When the authors zoomed into a single chromosome, they found large blocks of enriched and depleted interactions, generating a plaid pattern (Fig 2). This suggests that each chromosome can be decomposed into two sets of loci such that contacts within each set are enriched and contacts between sets are depleted. The authors find that one compartment is associated with open, accessible, actively transcribed chromatin, whereas the other consists of inactivated genes.

Fig. 3 The local packing of chromatin is consistent with the behavior of a fractal globule. (A) Contact probability as a function of genomic distance averaged across the genome (blue) shows a power law scaling between 500 kb and 7 Mb (shaded region) with a slope of –1.08 (fit shown in cyan). (B) Simulation results for contact probability as a function of distance (1 monomer ~ 6 nucleosomes ~ 1200 base pairs) (10) for equilibrium (red) and fractal (blue) globules. The slope for a fractal globule is very nearly –1 (cyan), confirming our prediction (10). The slope for an equilibrium globule is –3/2, matching prior theoretical expectations. The slope for the fractal globule closely resembles the slope we observed in the genome. (C) (Top) An unfolded polymer chain, 4000 monomers (4.8 Mb) long. Coloration corresponds to distance from one endpoint, ranging from blue to cyan, green, yellow, orange, and red. (Middle) An equilibrium globule. The structure is highly entangled; loci that are nearby along the contour (similar color) need not be nearby in 3D. (Bottom) A fractal globule. Nearby loci along the contour tend to be nearby in 3D, leading to monochromatic blocks both on the surface and in cross section. The structure lacks knots. (D) Genome architecture at three scales. (Top) Two compartments, corresponding to open and closed chromatin, spatially partition the genome. Chromosomes (blue, cyan, green) occupy distinct territories. (Middle) Individual chromosomes weave back and forth between the open and closed chromatin compartments. (Bottom) At the scale of single megabases, the chromosome consists of a series of fractal globules.

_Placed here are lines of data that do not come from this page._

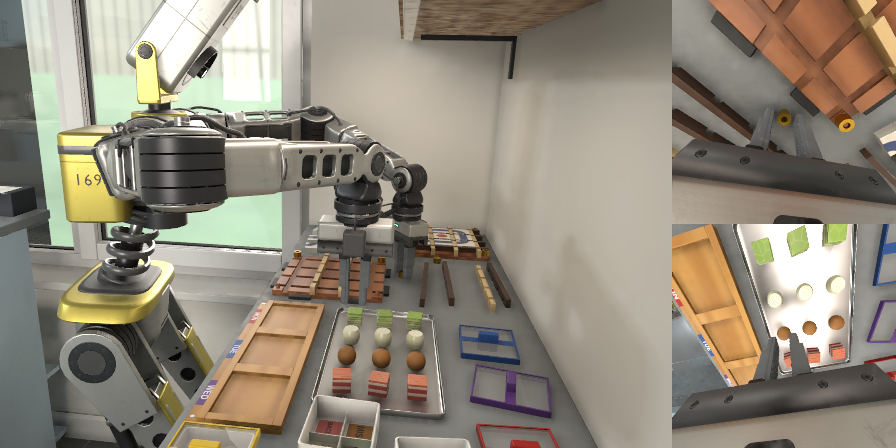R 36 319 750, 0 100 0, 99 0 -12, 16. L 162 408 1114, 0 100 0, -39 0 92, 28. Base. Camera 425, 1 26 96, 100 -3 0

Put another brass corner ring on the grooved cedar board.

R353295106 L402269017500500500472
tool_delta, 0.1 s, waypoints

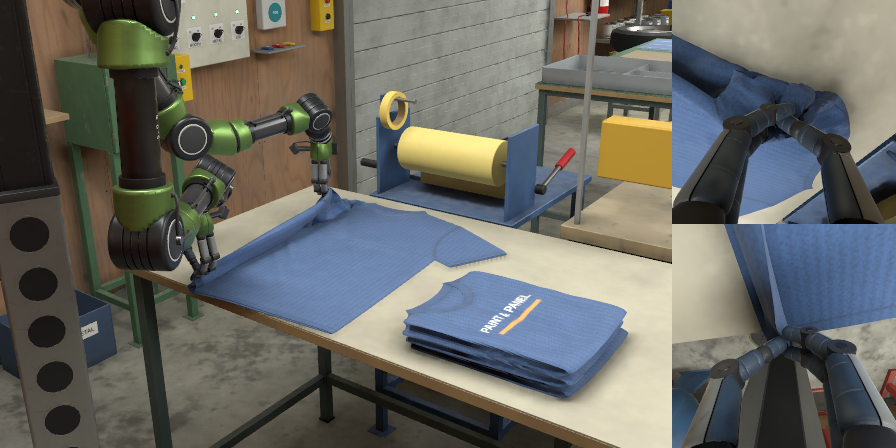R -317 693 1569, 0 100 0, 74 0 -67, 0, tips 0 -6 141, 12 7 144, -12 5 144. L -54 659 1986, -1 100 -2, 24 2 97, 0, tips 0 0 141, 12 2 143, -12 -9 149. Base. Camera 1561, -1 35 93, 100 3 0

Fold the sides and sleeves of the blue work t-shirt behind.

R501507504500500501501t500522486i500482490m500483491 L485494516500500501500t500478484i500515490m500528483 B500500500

Finally, the authors examine chromatin structure within compartments. They observe a power-law scaling of the intra-chromosomal contact probability, specifically, contact probability scales as the inverse of genomic distance.

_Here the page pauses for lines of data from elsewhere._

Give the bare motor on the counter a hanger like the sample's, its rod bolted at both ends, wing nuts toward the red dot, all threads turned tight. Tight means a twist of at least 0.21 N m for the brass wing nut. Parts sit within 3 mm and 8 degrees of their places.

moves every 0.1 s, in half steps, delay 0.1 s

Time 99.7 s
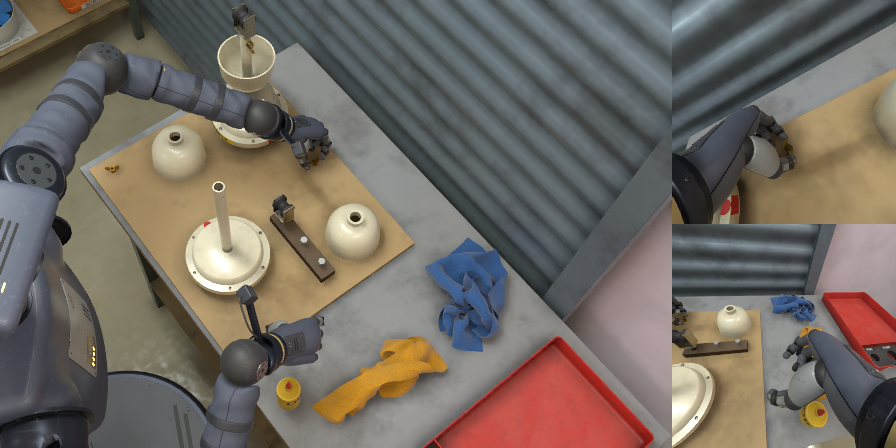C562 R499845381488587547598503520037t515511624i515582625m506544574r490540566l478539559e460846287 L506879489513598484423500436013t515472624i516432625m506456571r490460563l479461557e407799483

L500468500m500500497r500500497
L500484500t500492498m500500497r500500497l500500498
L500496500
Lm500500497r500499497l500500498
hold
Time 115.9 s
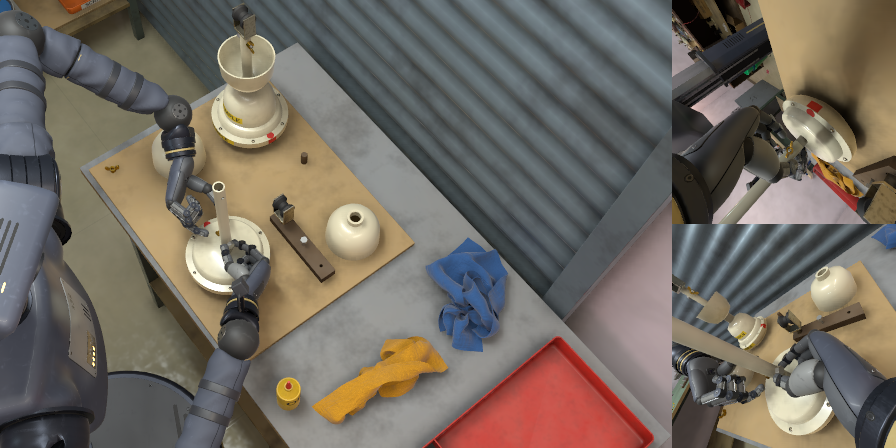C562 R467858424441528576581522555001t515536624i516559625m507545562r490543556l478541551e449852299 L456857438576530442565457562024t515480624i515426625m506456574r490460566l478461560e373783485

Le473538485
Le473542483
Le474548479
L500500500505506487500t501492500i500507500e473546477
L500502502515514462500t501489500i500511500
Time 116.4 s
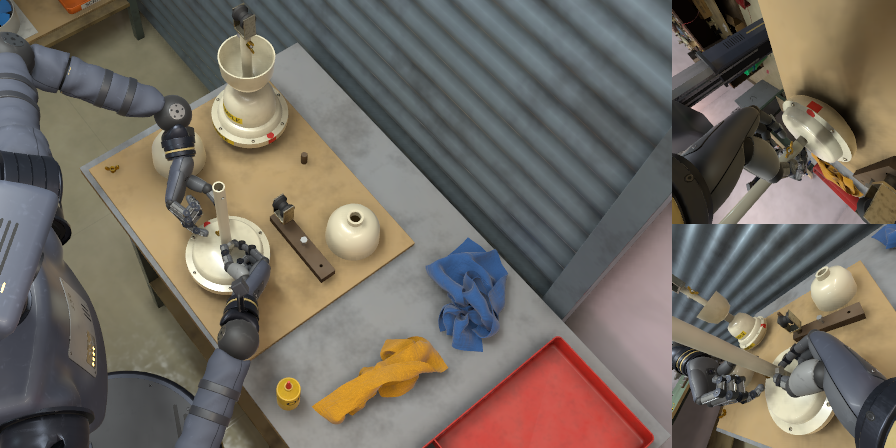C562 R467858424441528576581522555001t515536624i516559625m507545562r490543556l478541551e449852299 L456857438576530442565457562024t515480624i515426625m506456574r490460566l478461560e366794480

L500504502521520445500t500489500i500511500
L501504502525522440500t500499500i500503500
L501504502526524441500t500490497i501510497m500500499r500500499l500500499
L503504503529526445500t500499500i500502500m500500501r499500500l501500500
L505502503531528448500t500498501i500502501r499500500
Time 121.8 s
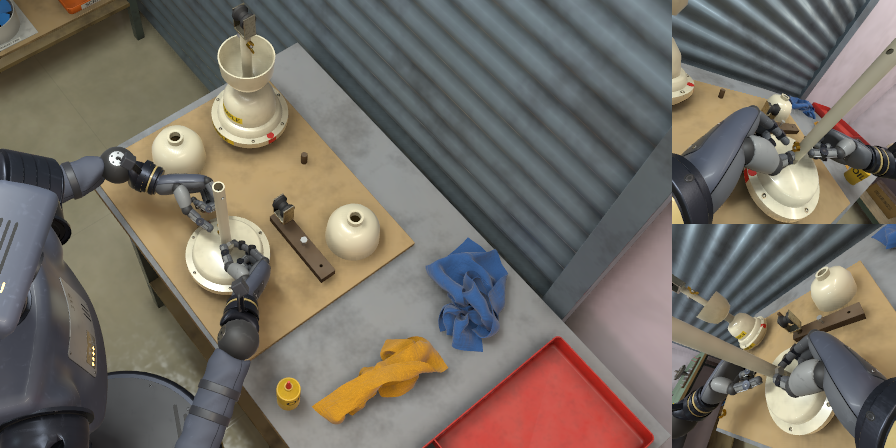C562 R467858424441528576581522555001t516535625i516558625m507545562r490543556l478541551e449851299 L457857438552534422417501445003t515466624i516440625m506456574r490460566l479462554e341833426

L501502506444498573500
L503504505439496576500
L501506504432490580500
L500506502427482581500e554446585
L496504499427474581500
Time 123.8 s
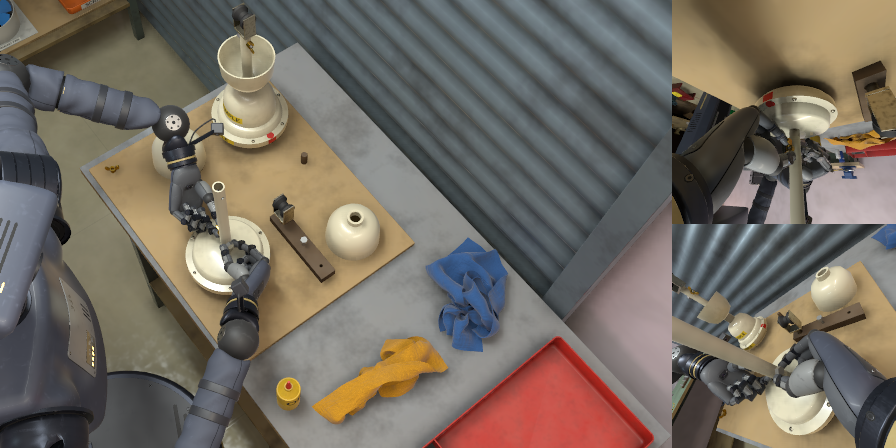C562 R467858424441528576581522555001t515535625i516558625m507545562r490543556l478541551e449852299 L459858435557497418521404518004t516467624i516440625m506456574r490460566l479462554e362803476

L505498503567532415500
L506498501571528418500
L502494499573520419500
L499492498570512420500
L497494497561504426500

Various authors have proposed that chromosomal regions can be modeled as an “equilibrium globule”: a compact, densely knotted configuration originally used to describe a polymer in a poor solvent at equilibrium Grosberg et al. proposed an alternative model, theorizing that polymers, including interphase DNA, can self-organize into a long-lived, nonequilibrium conformation that they described as a “fractal globule.” This highly compact state is formed by an unentangled polymer when it crumples into a series of small globules in a “beads-on-a-string” configuration. These beads serve as monomers in subsequent rounds of spontaneous crumpling until only a single globule-of-globules-of-globules remains. In a fractal globule, contiguous regions of the genome tend to form spatial sectors whose size corresponds to the length of the original region (Fig. 3C). In contrast, an equilibrium globule is highly knotted and lacks such sectors; instead, linear and spatial positions are largely decorrelated after, at most, a few megabases (Fig. 3C). The fractal globule has not previously been observed.

The authors perform Monte Carlo simulations to generate ensembles of fractal globules and equilibrium globules. They find that the properties of the fractal globules match those of the Hi-C data. Whereas the contact probability goes as the power -3/2 in equilibrium globules, it goes as -1 in fractal globules, like the observed data.

Discussion / Relation to Soft Matter

This is an interesting paper. The Hi-C experimental method is very powerful and novel. The discussion of polymer scaling is particularly relevant to the course and highlights how finding out how an actual polymer scales can be quite complicated.